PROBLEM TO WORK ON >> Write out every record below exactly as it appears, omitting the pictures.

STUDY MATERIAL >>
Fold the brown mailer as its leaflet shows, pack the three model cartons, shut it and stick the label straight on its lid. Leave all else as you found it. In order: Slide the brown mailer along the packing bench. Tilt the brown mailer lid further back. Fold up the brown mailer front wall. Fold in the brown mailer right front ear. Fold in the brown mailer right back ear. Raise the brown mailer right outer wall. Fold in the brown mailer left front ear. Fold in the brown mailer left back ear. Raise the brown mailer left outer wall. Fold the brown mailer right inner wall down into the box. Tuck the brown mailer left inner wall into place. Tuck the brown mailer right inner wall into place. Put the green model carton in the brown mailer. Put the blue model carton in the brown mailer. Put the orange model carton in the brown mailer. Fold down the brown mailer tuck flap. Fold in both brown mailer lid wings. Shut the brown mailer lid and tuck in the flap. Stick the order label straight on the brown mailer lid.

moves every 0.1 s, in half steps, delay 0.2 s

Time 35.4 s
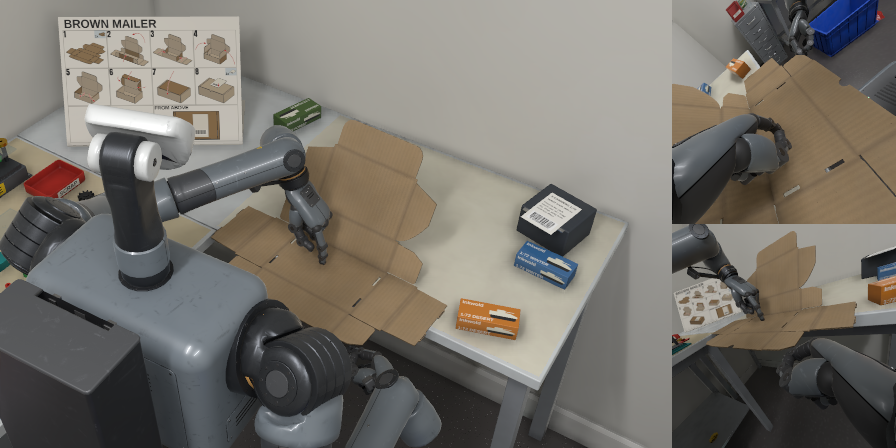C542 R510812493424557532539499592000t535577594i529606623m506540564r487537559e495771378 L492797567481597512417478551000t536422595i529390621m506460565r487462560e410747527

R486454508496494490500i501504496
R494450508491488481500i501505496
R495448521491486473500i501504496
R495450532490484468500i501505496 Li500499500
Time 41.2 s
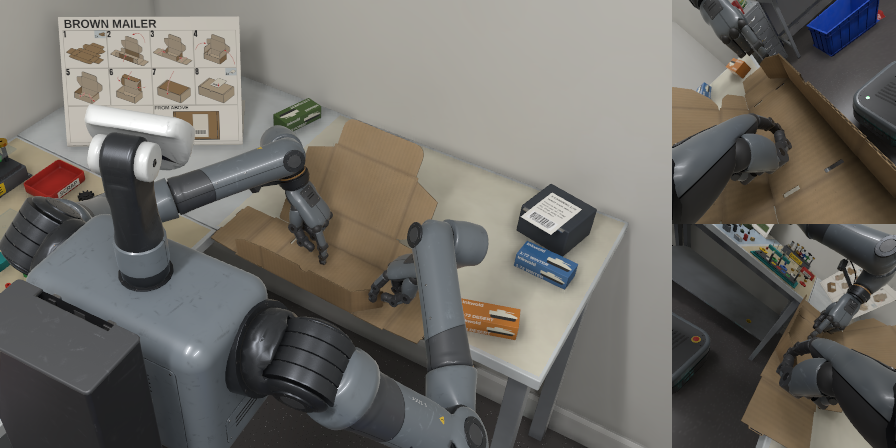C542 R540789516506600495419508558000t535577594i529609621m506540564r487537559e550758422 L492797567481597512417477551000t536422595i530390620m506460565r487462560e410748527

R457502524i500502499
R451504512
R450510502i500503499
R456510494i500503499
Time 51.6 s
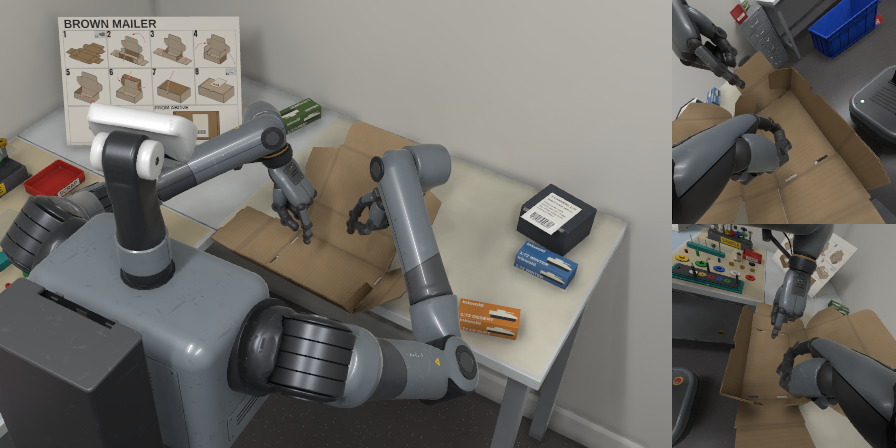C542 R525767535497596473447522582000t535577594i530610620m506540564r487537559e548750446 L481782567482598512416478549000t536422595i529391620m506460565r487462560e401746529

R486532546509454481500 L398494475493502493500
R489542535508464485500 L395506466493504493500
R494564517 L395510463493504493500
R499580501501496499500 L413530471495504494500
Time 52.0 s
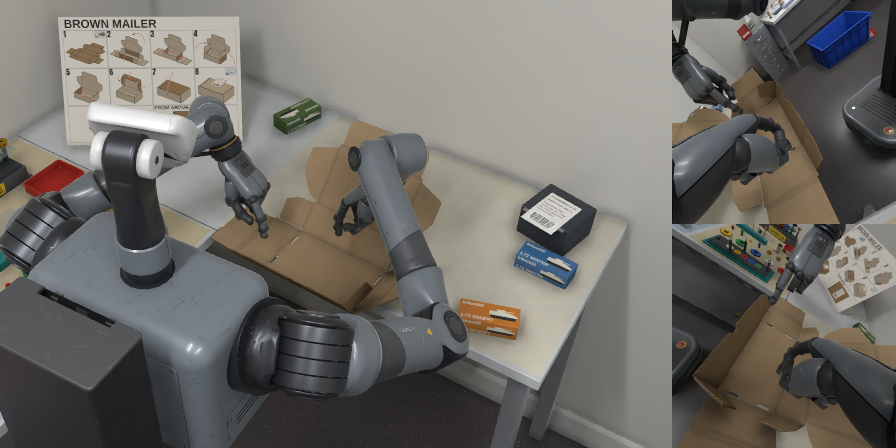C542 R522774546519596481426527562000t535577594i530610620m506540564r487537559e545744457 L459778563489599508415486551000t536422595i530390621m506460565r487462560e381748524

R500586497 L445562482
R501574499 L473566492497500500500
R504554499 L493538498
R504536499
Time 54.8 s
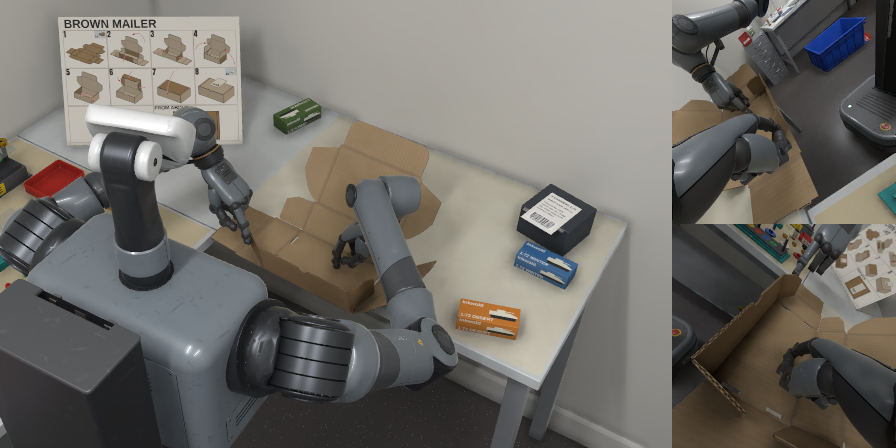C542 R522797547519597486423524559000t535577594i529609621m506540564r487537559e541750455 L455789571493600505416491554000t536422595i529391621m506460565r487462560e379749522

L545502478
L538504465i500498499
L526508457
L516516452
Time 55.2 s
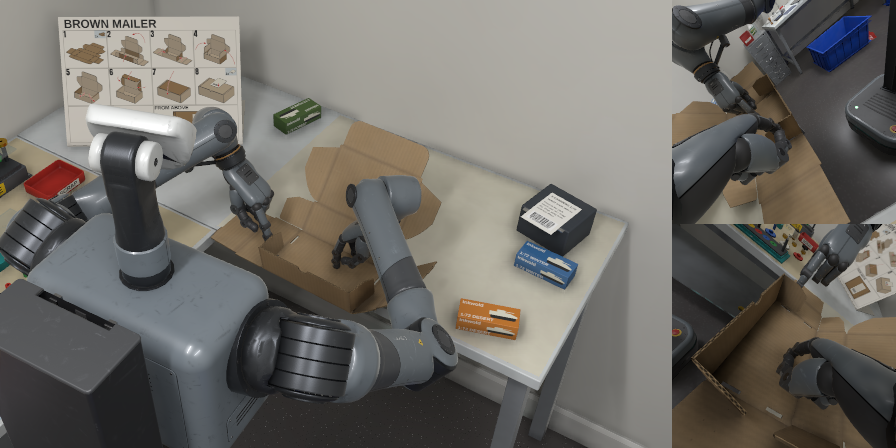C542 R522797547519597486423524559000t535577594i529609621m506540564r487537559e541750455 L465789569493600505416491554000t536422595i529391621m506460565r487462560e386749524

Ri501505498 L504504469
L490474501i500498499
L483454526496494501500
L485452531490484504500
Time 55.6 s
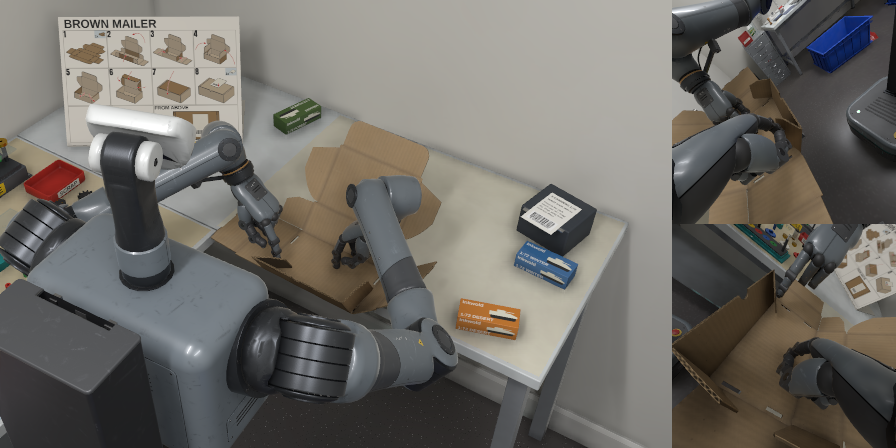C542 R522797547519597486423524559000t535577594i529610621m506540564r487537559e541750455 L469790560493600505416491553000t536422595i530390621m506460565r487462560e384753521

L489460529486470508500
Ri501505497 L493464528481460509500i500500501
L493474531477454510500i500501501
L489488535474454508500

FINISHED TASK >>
Fold the brown mailer as its leaflet shows, pack the three model cartons, shut it and stick the label straight on its lid. Leave all else as you found it. In order: Slide the brown mailer along the packing bench. Tilt the brown mailer lid further back. Fold up the brown mailer front wall. Fold in the brown mailer right front ear. Fold in the brown mailer right back ear. Raise the brown mailer right outer wall. Fold in the brown mailer left front ear. Fold in the brown mailer left back ear. Raise the brown mailer left outer wall. Fold the brown mailer right inner wall down into the box. Tuck the brown mailer left inner wall into place. Tuck the brown mailer right inner wall into place. Put the green model carton in the brown mailer. Put the blue model carton in the brown mailer. Put the orange model carton in the brown mailer. Fold down the brown mailer tuck flap. Fold in both brown mailer lid wings. Shut the brown mailer lid and tuck in the flap. Stick the order label straight on the brown mailer lid.

moves every 0.1 s, in half steps, delay 0.2 s

Time 35.4 s
C542 R510812493424557532539499592000t535577594i529606623m506540564r487537559e495771378 L492797567481597512417478551000t536422595i529390621m506460565r487462560e410747527

R486454508496494490500i501504496
R494450508491488481500i501505496
R495448521491486473500i501504496
R495450532490484468500i501505496 Li500499500
Time 41.2 s
C542 R540789516506600495419508558000t535577594i529609621m506540564r487537559e550758422 L492797567481597512417477551000t536422595i530390620m506460565r487462560e410748527

R457502524i500502499
R451504512
R450510502i500503499
R456510494i500503499
Time 51.6 s
C542 R525767535497596473447522582000t535577594i530610620m506540564r487537559e548750446 L481782567482598512416478549000t536422595i529391620m506460565r487462560e401746529

R486532546509454481500 L398494475493502493500
R489542535508464485500 L395506466493504493500
R494564517 L395510463493504493500
R499580501501496499500 L413530471495504494500
Time 52.0 s
C542 R522774546519596481426527562000t535577594i530610620m506540564r487537559e545744457 L459778563489599508415486551000t536422595i530390621m506460565r487462560e381748524

R500586497 L445562482
R501574499 L473566492497500500500
R504554499 L493538498
R504536499
Time 54.8 s
C542 R522797547519597486423524559000t535577594i529609621m506540564r487537559e541750455 L455789571493600505416491554000t536422595i529391621m506460565r487462560e379749522

L545502478
L538504465i500498499
L526508457
L516516452
Time 55.2 s
C542 R522797547519597486423524559000t535577594i529609621m506540564r487537559e541750455 L465789569493600505416491554000t536422595i529391621m506460565r487462560e386749524

Ri501505498 L504504469
L490474501i500498499
L483454526496494501500
L485452531490484504500
Time 55.6 s
C542 R522797547519597486423524559000t535577594i529610621m506540564r487537559e541750455 L469790560493600505416491553000t536422595i530390621m506460565r487462560e384753521

L489460529486470508500
Ri501505497 L493464528481460509500i500500501
L493474531477454510500i500501501
L489488535474454508500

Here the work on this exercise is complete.